Por suerte te convocaron para participar de Pájaro de barro, la obra de Samuel Eichelbaum que se vio en el Teatro Regio del Complejo Teatral de Buenos Aires, uno de los mejores trabajos que te vi hacer. Tu personaje se cuestiona cómo ejercer el libre albedrío. Parecido a los personajes del principio de tu carrera, aunque ellos se cuestionaban cómo conseguir una cierta libertad. Volviendo al cine, ¿cuánto le debe, hoy, el cine latinoamericano a 25 watts?
Bueno… Habría que ver también a quién le debe 25 watts. A un tipo de cine independiente yanqui, a los Kaurismäki… Me parece que las deudas con el tiempo quedan… ¿proscriptas, prescriptas…? Todos nos prestamos o nos robamos, sin saberlo, y cuando es sin conciencia es cuando se produce el acto creativo. Cuando es con conciencia ahí tenemos un robo [risas]. Pero me parece que 25 watts es una articulación con un cine que acá no tenía su traducción, y que encontró entre las ideas de Juan y Pablo, bien montevideanas y bien autobiográficas, y a través de cierto cine que les llamaba la atención y los atraía, como una propia traducción de sus historias y del clima de la época. En todo caso es un enclave… no, un cónclave, que después animó a que se hicieran películas con historias pequeñas o sencillas, y con los recursos que hubiera. Porque ellos empezaron a hacer esta experiencia con la claridad de que querían hacer algo con tiempo y con amor, aun si la terminábamos viendo en el living de alguna casa en VHS. Así la hicimos.
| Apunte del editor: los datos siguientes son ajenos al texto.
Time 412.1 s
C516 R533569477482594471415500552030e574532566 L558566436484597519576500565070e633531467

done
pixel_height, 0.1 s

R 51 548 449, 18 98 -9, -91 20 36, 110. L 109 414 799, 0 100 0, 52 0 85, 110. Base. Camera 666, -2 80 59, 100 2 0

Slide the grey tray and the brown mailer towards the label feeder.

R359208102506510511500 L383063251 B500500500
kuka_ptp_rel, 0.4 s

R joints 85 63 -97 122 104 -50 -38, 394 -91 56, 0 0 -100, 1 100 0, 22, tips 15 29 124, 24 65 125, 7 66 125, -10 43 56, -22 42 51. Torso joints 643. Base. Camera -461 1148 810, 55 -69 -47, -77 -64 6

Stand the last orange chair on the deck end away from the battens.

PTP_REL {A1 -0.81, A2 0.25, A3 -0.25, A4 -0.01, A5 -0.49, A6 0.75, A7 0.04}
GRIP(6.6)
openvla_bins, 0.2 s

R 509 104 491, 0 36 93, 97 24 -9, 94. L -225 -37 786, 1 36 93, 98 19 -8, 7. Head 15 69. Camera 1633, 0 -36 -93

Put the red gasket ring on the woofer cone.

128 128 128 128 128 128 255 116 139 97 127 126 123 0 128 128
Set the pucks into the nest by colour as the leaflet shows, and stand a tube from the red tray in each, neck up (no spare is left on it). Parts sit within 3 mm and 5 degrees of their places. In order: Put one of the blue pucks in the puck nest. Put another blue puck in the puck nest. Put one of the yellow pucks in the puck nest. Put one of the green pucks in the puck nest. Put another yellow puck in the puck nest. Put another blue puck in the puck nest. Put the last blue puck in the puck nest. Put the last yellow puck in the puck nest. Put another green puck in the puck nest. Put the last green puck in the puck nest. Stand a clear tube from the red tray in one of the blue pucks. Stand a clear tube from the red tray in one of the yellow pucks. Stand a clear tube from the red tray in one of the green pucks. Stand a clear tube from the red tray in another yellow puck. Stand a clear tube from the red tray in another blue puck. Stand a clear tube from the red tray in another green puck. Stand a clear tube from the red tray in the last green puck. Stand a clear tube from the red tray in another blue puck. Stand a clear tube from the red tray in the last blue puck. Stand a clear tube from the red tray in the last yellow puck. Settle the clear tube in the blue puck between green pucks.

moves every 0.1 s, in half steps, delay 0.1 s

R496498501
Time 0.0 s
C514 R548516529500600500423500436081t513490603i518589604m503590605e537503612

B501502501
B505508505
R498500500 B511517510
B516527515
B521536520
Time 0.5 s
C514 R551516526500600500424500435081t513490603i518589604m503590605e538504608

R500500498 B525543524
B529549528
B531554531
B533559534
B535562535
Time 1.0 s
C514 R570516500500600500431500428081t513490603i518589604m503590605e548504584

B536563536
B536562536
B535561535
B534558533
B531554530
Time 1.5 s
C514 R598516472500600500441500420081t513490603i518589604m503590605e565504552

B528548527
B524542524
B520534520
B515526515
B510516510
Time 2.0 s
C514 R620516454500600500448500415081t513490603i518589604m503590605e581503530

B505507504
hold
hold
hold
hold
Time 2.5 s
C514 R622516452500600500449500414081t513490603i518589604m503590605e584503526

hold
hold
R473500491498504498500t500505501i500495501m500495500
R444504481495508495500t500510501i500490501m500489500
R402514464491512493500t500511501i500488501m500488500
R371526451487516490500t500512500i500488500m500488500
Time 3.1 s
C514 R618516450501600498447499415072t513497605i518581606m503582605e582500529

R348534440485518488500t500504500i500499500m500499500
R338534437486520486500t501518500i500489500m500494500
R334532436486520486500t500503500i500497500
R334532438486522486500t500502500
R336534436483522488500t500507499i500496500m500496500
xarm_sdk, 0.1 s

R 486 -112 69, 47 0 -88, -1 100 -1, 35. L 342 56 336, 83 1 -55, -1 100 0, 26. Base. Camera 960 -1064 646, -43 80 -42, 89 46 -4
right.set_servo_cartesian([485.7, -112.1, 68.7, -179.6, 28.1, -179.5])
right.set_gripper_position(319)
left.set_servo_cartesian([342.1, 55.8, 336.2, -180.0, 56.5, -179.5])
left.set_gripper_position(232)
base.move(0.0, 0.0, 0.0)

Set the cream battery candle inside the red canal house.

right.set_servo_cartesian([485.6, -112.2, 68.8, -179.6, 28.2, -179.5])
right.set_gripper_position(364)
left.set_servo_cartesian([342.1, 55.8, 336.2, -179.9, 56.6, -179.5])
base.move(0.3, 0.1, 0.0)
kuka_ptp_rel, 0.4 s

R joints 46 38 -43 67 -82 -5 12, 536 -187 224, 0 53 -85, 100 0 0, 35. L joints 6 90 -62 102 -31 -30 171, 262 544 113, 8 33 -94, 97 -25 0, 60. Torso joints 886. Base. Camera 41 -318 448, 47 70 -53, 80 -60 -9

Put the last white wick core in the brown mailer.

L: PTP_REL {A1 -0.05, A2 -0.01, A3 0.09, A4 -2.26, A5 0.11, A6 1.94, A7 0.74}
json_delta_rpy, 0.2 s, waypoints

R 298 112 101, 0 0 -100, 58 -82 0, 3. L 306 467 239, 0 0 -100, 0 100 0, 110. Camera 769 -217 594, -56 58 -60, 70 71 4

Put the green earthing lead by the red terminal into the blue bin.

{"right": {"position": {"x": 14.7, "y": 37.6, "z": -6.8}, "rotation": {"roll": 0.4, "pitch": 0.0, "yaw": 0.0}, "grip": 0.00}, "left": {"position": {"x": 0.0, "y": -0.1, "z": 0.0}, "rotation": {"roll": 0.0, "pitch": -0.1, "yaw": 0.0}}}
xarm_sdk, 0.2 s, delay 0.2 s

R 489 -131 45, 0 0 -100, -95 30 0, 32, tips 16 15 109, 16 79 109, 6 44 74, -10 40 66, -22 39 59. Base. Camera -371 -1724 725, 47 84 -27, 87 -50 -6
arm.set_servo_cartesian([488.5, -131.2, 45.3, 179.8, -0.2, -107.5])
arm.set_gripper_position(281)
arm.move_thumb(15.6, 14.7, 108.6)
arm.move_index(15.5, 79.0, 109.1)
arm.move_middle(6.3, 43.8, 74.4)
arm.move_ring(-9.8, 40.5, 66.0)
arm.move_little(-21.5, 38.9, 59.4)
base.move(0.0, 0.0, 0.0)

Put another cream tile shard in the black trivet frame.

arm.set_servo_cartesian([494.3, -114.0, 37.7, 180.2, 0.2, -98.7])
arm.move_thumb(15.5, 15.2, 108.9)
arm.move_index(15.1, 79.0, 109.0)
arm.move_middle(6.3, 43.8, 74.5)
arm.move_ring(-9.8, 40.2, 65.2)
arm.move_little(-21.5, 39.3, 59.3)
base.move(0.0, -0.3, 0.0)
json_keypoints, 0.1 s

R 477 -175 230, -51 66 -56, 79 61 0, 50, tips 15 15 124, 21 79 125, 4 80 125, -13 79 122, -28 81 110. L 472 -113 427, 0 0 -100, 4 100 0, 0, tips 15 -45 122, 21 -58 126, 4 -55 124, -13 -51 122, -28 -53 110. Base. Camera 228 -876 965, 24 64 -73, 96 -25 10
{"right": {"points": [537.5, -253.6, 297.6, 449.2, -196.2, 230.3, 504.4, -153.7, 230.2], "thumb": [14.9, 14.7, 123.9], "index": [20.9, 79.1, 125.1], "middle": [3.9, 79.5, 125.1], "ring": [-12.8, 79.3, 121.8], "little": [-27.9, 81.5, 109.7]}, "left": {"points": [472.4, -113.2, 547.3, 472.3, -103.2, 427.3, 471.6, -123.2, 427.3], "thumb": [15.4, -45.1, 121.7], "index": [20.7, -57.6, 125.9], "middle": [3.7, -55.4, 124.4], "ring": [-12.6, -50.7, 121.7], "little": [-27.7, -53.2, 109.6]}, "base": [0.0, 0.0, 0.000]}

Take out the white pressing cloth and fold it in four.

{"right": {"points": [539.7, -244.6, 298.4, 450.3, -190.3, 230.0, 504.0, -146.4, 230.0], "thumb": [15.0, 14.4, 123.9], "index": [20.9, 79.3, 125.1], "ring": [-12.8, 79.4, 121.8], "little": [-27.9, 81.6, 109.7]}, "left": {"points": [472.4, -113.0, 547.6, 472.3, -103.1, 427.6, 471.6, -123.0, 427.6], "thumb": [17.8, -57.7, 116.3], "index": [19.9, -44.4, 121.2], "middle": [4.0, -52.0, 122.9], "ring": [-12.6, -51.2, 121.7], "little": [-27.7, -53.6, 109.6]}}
Pero ahora, hoy en día, es muy difícil emprender un desafío así porque, por suerte, se ha creado una industria y conlleva que haya que organizarse, hay más sindicatos y, al mismo tiempo, para financiar una película, las vías están más bifurcadas entre lo que es entrar en el sistema o hacerlo por tus medios. Hoy hacerlo por tus medios es posible, pero el mercado está muy cerrado. En la época en la que hicimos 25 watts, una obra cinematográfica uruguaya generaba curiosidad. Pero hoy es más difícil ese camino. En aquel momento muchas personas se animaron también a hacer experiencias en ese sentido, y en eso sí me parece que fue disparadora.